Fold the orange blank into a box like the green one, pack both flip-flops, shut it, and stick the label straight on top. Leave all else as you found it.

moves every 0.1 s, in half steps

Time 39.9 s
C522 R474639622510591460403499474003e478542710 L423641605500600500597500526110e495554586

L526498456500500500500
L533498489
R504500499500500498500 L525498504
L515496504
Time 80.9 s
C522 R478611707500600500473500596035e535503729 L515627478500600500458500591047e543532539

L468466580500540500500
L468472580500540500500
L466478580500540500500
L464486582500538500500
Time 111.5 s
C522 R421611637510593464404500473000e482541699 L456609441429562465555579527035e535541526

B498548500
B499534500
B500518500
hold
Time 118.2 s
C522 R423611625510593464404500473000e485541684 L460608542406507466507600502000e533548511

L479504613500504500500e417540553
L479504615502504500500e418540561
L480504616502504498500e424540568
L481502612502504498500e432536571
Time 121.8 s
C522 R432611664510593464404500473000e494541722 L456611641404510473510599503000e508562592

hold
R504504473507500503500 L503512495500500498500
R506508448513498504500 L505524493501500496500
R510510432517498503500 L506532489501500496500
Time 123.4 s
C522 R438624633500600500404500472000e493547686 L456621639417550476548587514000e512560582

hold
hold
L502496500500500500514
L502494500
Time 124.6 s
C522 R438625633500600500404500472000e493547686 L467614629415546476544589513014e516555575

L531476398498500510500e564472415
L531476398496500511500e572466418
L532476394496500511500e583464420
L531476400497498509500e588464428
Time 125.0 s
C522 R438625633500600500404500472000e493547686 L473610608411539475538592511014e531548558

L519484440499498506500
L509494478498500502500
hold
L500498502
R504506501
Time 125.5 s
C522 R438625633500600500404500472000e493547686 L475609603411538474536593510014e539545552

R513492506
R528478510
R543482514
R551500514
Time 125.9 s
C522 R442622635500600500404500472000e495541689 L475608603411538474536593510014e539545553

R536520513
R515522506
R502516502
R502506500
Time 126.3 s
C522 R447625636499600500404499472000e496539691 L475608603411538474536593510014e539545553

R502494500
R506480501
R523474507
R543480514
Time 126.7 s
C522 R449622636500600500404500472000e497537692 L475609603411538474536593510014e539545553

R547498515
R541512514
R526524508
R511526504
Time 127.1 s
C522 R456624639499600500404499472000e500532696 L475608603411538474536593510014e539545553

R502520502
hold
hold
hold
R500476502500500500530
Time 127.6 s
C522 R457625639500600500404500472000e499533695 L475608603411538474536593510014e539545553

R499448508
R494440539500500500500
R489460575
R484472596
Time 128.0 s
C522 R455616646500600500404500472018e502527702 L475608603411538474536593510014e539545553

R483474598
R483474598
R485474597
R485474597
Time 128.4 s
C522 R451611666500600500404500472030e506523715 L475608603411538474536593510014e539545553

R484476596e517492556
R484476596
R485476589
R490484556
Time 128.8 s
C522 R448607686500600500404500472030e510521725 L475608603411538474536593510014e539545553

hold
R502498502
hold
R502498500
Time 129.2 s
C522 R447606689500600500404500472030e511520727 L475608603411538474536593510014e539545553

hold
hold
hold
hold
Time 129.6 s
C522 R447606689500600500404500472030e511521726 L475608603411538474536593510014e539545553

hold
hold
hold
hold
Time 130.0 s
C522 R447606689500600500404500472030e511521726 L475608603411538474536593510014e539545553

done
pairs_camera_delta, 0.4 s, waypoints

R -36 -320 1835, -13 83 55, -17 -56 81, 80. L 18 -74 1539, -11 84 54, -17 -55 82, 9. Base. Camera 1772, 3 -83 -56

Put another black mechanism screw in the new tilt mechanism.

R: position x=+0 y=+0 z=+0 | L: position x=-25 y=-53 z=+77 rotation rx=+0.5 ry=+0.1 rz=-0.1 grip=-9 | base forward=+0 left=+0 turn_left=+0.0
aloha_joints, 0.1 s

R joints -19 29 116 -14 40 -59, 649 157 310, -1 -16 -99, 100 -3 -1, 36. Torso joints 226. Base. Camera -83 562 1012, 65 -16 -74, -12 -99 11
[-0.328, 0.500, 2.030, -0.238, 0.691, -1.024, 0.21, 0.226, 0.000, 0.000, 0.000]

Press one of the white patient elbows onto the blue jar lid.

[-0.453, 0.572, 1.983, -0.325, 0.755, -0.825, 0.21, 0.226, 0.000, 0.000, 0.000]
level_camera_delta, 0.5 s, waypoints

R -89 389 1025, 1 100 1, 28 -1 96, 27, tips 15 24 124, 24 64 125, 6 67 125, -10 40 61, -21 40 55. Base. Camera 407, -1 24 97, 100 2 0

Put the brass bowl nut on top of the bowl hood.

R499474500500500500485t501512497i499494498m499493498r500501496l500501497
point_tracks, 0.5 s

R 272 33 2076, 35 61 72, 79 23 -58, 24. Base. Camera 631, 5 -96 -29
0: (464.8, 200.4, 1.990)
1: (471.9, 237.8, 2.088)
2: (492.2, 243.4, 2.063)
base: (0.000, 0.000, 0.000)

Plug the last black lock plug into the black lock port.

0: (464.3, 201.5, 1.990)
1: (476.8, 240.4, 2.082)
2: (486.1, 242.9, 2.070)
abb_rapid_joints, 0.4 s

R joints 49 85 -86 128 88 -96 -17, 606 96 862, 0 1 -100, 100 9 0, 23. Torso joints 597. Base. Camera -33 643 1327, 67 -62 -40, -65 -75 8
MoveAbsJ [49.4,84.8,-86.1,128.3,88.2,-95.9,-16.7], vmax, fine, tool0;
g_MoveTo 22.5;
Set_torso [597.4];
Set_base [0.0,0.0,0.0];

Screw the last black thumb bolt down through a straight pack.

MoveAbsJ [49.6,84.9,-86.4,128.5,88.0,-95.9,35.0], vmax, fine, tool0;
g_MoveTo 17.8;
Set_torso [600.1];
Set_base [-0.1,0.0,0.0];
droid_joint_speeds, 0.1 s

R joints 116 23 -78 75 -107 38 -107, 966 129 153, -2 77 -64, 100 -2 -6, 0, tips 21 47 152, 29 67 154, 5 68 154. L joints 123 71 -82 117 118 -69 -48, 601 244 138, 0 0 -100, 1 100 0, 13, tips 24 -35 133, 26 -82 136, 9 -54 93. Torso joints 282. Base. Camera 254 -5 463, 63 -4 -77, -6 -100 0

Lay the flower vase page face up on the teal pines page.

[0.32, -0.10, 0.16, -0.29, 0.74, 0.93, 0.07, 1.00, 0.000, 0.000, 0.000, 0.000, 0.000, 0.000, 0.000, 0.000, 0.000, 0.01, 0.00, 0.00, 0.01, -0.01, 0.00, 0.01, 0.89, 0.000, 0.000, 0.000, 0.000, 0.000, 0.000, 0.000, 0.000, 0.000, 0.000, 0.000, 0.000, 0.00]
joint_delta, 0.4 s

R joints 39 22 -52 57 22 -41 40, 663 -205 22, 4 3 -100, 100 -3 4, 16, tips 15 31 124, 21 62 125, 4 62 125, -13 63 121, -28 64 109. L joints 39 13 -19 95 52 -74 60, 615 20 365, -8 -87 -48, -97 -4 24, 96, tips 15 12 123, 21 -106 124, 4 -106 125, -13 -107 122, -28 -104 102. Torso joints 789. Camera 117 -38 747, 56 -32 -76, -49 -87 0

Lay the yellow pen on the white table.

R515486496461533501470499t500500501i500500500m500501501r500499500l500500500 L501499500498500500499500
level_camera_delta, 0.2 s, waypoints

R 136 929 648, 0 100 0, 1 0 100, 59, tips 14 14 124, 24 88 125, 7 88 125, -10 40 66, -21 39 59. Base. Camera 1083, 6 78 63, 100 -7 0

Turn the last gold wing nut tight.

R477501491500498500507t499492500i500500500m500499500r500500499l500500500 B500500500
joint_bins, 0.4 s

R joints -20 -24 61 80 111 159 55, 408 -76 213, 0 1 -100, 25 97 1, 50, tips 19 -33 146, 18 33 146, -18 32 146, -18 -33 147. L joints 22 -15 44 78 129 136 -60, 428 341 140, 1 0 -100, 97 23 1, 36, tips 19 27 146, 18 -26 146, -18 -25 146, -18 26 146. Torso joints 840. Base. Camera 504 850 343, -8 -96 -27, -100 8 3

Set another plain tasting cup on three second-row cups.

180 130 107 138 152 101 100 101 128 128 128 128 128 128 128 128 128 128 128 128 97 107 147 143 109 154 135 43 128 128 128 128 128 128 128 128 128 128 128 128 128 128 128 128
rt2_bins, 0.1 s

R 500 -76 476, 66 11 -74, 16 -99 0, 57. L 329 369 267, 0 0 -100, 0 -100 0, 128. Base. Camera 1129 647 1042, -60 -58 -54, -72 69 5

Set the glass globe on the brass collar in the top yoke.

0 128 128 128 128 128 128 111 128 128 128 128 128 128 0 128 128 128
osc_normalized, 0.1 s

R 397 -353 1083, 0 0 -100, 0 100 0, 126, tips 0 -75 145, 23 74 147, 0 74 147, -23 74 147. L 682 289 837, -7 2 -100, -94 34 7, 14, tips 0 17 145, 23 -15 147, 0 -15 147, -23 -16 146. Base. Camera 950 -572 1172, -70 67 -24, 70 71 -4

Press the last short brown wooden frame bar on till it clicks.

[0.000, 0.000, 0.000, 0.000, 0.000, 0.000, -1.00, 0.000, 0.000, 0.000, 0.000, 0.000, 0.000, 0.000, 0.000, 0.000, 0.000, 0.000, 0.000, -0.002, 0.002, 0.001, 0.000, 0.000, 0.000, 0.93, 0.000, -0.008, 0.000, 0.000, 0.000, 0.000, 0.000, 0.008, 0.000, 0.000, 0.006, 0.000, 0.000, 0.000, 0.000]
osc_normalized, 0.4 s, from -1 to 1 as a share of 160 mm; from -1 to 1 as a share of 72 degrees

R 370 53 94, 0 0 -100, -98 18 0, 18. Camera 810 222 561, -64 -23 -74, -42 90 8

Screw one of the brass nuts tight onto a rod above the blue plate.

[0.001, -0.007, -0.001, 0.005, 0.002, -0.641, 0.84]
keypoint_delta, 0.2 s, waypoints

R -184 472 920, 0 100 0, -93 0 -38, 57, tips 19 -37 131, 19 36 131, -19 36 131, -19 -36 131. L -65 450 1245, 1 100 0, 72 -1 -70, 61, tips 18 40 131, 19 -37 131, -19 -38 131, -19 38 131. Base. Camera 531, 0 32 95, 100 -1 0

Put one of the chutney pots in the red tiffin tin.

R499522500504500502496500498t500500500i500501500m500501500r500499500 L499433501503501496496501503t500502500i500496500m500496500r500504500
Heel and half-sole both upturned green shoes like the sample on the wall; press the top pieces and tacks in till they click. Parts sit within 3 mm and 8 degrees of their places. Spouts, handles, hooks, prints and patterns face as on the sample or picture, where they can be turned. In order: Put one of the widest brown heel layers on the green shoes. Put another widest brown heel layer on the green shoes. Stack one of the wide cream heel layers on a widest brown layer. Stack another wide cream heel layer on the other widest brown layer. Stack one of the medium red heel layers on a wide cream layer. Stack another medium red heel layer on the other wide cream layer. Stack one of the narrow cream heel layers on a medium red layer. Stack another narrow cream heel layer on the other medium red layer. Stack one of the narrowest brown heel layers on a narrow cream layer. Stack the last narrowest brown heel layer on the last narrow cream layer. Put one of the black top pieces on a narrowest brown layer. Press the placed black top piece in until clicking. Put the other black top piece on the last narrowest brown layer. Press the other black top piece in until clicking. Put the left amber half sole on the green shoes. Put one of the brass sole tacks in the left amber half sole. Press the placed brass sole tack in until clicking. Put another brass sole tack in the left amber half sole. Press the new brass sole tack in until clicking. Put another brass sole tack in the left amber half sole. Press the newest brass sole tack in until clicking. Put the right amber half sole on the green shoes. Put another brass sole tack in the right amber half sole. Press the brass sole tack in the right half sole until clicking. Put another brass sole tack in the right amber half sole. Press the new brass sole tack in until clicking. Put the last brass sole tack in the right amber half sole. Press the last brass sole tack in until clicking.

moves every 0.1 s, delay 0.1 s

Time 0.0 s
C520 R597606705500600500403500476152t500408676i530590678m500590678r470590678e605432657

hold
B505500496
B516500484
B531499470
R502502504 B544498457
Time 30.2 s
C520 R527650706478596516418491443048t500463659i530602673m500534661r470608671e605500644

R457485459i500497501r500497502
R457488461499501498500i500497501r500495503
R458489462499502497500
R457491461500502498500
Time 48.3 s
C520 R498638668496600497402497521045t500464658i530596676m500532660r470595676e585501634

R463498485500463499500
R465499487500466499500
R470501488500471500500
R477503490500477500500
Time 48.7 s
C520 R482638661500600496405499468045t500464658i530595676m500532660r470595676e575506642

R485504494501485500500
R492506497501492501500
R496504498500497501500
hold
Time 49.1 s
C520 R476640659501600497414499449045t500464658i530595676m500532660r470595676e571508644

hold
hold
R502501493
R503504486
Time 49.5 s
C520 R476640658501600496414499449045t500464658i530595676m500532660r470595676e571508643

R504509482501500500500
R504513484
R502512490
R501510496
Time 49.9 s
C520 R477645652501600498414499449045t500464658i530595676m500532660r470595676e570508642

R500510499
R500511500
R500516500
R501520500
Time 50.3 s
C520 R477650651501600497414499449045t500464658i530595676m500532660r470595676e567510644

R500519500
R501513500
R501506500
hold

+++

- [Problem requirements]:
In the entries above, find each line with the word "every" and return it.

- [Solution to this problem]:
moves every 0.1 s, in half steps
moves every 0.1 s, delay 0.1 s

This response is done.